The Senate rejected the Cornyn amendment on a tie vote of 49-49.
Senator Bingaman (D-NM) offered an amendment (No. 4131) that would
cap the number of employment-based immigrant visas available to workers
and their immediate relatives at 650,000 visas. This is a net reduction
of several hundred thousand permanent visas compared to the number that
would be available under the current bill. Thirty percent of the
worldwide visas would be available annually to workers in the new H-2C
category. Under the Bingaman amendment that number would be
approximately 200,000 (30% of 650,000). At a rate of 200,000 H-2C
temporary worker entrants per year plus another 200,000 derivative
spouses and children, there could be 400,000 entrants vying for 200,000
slots in a given year. The result would be a backlog in immigrant visas
growing by 200,000 per year. Senator Bingaman argued that his amendment
was designed to establish certainty about how many individuals would be
eligible for permanent status under this bill. However, opponents
responded that the amendment would create significant uncertainty as to
how many workers could pursue permanent residence in any given year.
Indeed, they added, the spouses and children of principals from one
preference category could end up taking slots that would otherwise be
allocated to employment based principals in another high demand
The Bingaman amendment was nonetheless approved by a vote of 51 to 47.

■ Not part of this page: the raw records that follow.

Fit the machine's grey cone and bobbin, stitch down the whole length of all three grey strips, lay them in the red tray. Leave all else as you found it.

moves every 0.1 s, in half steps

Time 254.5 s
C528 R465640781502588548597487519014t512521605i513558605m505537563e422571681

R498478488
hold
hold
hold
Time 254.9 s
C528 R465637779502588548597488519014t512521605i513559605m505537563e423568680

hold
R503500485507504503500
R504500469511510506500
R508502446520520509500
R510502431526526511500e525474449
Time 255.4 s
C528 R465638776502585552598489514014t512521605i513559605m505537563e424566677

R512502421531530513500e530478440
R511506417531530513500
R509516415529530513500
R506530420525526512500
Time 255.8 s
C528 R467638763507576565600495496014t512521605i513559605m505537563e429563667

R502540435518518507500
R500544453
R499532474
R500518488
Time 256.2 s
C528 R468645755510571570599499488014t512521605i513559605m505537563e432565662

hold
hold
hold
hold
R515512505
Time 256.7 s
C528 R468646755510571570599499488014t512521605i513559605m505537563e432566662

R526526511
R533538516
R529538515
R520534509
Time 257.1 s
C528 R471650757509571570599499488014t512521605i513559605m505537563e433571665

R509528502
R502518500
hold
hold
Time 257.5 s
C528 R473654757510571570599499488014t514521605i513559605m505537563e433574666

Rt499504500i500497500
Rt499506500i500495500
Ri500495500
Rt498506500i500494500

Next up was Senator Feingold (D-WI), with an amendment (No. 4083)
that would strike an obscure provision in the bill-section 227(c)-that
was added during Committee markup without any discussion, and with
little awareness by most Members or staff that it had been included.
Section 227(c) would bar federal courts from staying the deportation of
any immigrant with a final removal order unless he or she shows by
“clear and convincing evidence” that deportation is prohibited as a
matter of law. This heightened standard would make it virtually
impossible for most asylum seekers, domestic abuse victims, and human
trafficking victims to obtain stays of deportation while their cases
are on appeal to the federal courts, resulting in grave, potentially
life-threatening consequences for legitimate asylum seekers. Section
227(c) also would cause the United States to violate the United Nations
Convention and Protocol Relating to the Status of Refugees, which
prohibits the return of individuals to countries where they will face
persecution. This same provision was stricken by the Senate during the
conference negotiations over the REAL ID Act.
Senators approved the Feingold amendment on a vote of 52 to 45.
Senator Sessions (R-AL) was next on deck, with an amendment (No.
4108) that would deny eligibility for the Earned Income Tax Credit to
aliens adjusting their status under either the new H-2C guestworker
program, the earned adjustment program for undocumented immigrants
currently present in the country, or the AgJobs program.
The Sessions amendment was rejected by a vote of 37 to 60.
Senator Ensign (R-NV) offered the final amendment to the bill, which
was similar to the Sessions amendment above. The Ensign amendment (No.
4136) would preclude an alien who legalizes under the bill’s earned
adjustment program from collecting any tax refund for tax years prior
to 2006, even if he or she paid all of taxes on time and is owed the
refund because of an inadvertent overpayment or an IRS error. In
addition, the amendment would preclude such individuals from filing a
claim for the Earned Income Tax Credit or any other tax credits for tax
years prior to 2006, potentially requiring legalized immigrants to pay
more taxes than other people.
Senators approved the Ensign amendment on a vote of 50 to 47.
After the Ensign vote, Senators turned to a manager’s amendment, a
package of numerous individual amendment agreed to in advance by both
sides that would make a number of fixes to the underlying bill. We have
not yet seen the text of the amendment so we don’t know with any
certainty what changes were included.
Senators voted 56 to 41 (with one Member voting “present”) to
approve the manager’s amendment after which a final vote on the bill
The Senate approved S. 2611 by a vote of 62 to 36.